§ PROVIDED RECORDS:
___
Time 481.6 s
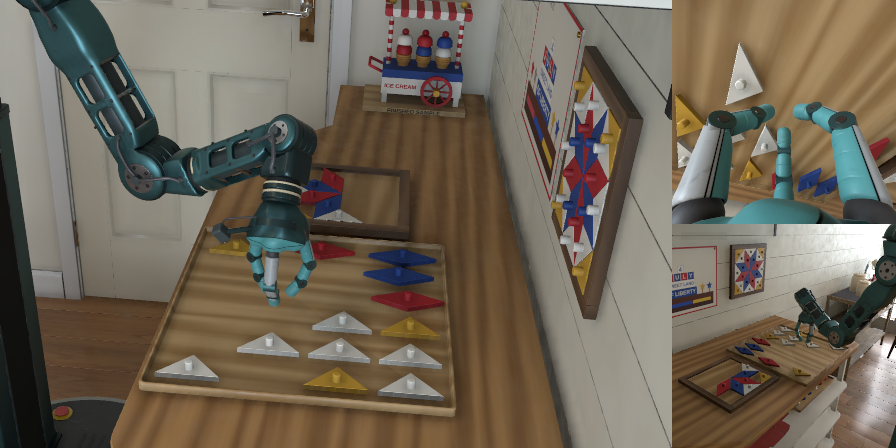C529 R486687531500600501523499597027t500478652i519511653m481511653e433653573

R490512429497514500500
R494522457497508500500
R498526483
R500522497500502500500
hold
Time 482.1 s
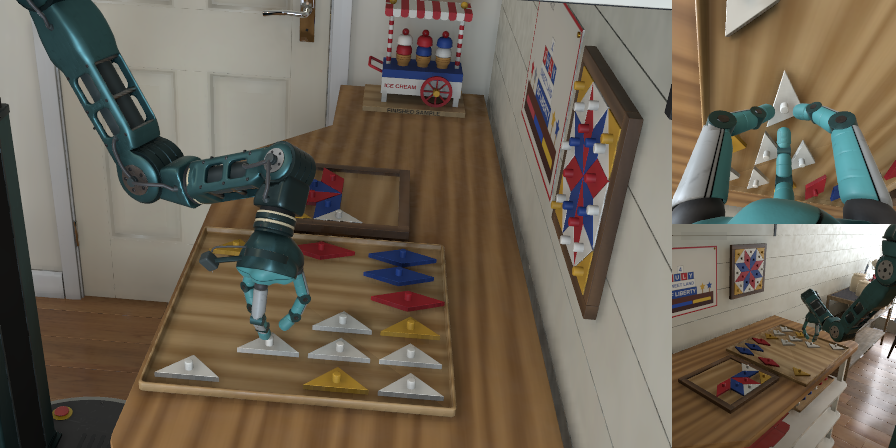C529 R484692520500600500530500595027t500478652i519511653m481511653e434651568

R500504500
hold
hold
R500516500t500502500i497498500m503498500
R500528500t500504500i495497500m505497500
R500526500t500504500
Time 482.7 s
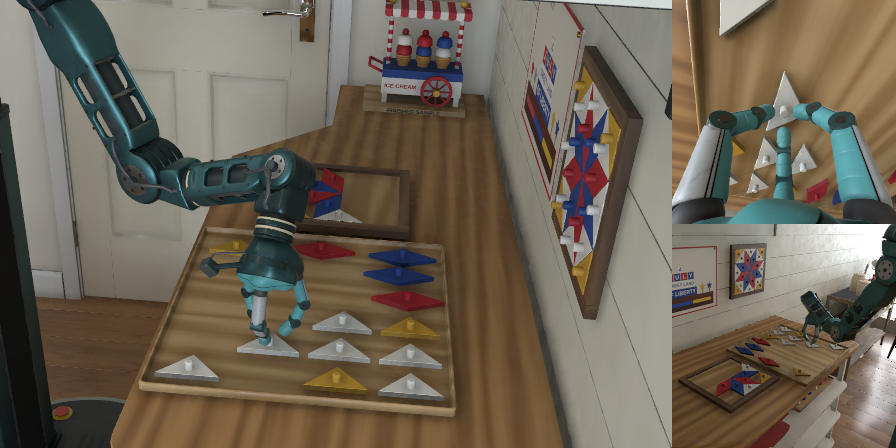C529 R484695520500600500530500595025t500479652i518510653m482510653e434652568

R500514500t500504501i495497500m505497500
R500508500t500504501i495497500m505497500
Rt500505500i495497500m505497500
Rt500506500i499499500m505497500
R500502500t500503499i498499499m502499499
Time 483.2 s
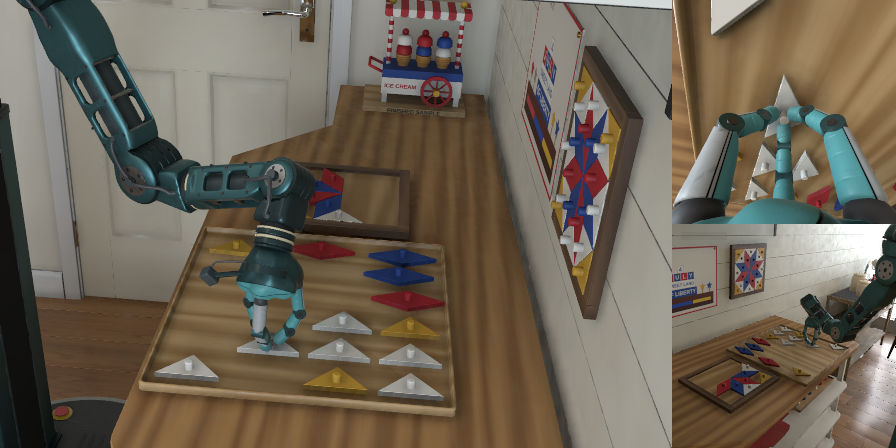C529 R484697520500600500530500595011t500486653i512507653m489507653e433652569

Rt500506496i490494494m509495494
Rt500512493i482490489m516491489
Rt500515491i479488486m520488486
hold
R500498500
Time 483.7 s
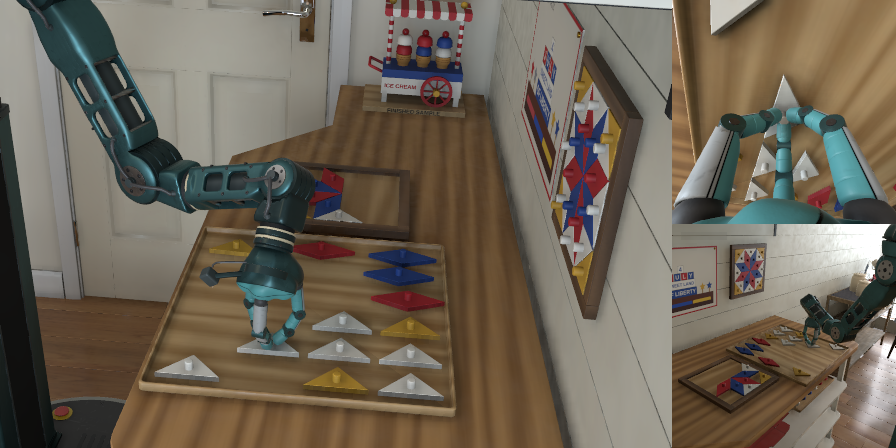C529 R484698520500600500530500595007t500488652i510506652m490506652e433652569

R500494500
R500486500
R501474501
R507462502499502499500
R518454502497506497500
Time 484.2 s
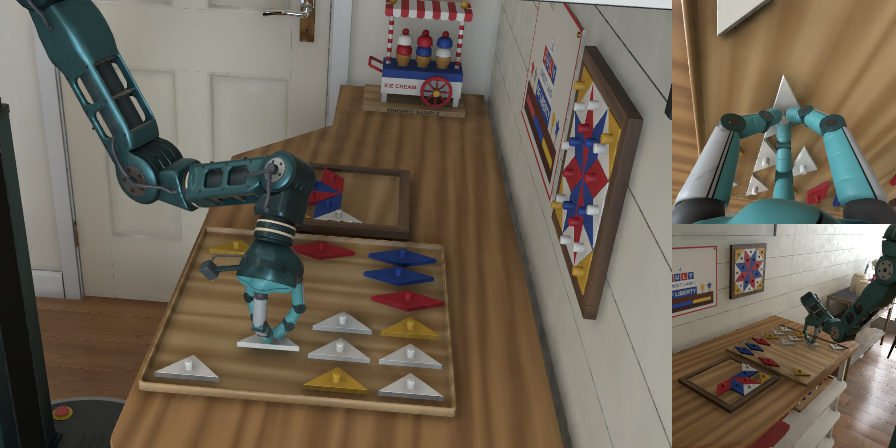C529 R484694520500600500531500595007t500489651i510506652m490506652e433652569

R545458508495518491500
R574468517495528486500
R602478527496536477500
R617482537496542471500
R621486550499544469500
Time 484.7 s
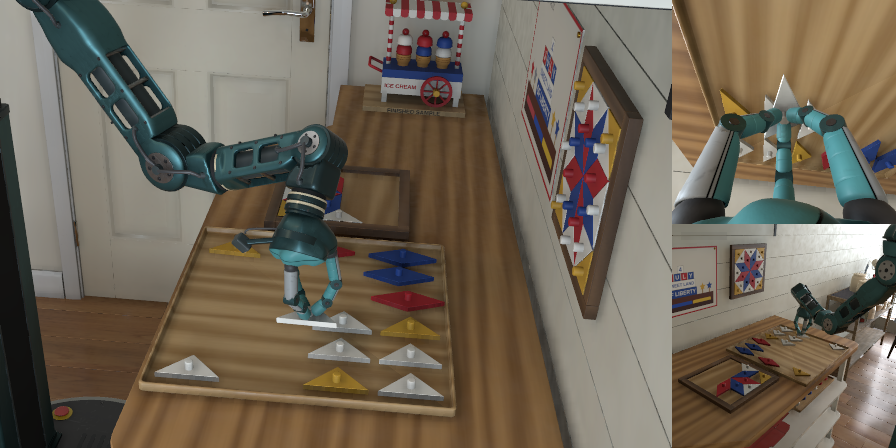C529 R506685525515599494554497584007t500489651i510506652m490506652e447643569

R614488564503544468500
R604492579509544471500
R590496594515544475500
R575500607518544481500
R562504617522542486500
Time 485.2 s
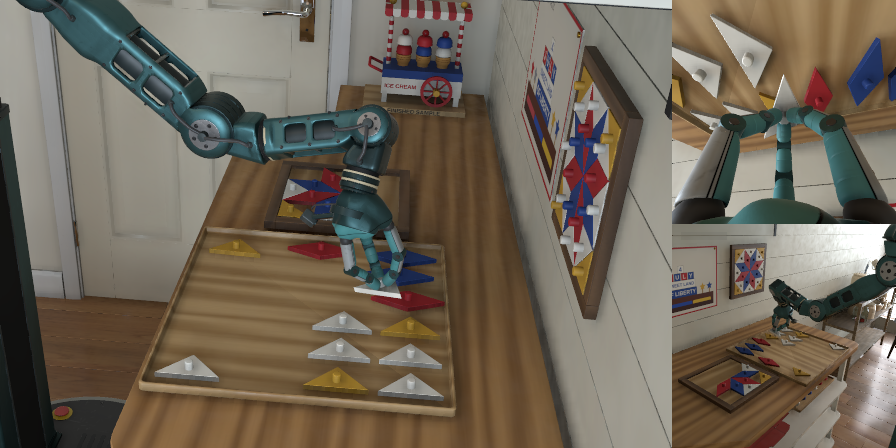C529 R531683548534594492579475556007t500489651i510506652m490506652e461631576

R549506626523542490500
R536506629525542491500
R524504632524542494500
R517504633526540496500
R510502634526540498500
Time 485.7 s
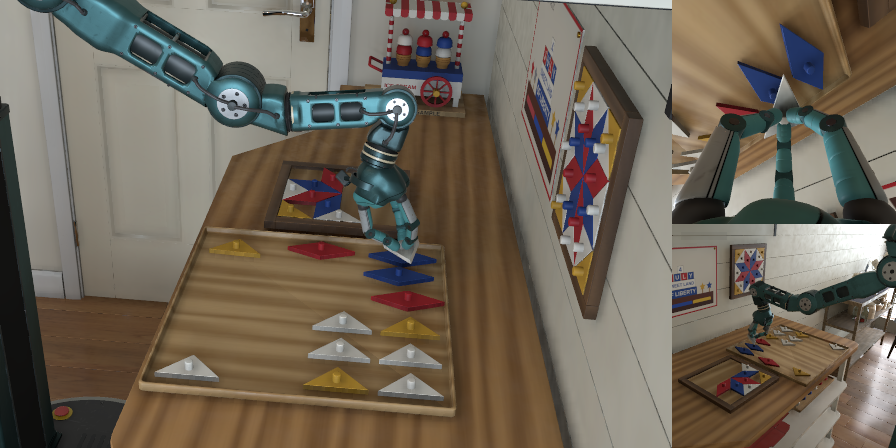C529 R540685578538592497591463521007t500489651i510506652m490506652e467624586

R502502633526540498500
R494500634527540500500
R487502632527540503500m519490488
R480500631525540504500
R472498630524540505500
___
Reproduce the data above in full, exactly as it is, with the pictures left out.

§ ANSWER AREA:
Time 481.6 s
C529 R486687531500600501523499597027t500478652i519511653m481511653e433653573

R490512429497514500500
R494522457497508500500
R498526483
R500522497500502500500
hold
Time 482.1 s
C529 R484692520500600500530500595027t500478652i519511653m481511653e434651568

R500504500
hold
hold
R500516500t500502500i497498500m503498500
R500528500t500504500i495497500m505497500
R500526500t500504500
Time 482.7 s
C529 R484695520500600500530500595025t500479652i518510653m482510653e434652568

R500514500t500504501i495497500m505497500
R500508500t500504501i495497500m505497500
Rt500505500i495497500m505497500
Rt500506500i499499500m505497500
R500502500t500503499i498499499m502499499
Time 483.2 s
C529 R484697520500600500530500595011t500486653i512507653m489507653e433652569

Rt500506496i490494494m509495494
Rt500512493i482490489m516491489
Rt500515491i479488486m520488486
hold
R500498500
Time 483.7 s
C529 R484698520500600500530500595007t500488652i510506652m490506652e433652569

R500494500
R500486500
R501474501
R507462502499502499500
R518454502497506497500
Time 484.2 s
C529 R484694520500600500531500595007t500489651i510506652m490506652e433652569

R545458508495518491500
R574468517495528486500
R602478527496536477500
R617482537496542471500
R621486550499544469500
Time 484.7 s
C529 R506685525515599494554497584007t500489651i510506652m490506652e447643569

R614488564503544468500
R604492579509544471500
R590496594515544475500
R575500607518544481500
R562504617522542486500
Time 485.2 s
C529 R531683548534594492579475556007t500489651i510506652m490506652e461631576

R549506626523542490500
R536506629525542491500
R524504632524542494500
R517504633526540496500
R510502634526540498500
Time 485.7 s
C529 R540685578538592497591463521007t500489651i510506652m490506652e467624586

R502502633526540498500
R494500634527540500500
R487502632527540503500m519490488
R480500631525540504500
R472498630524540505500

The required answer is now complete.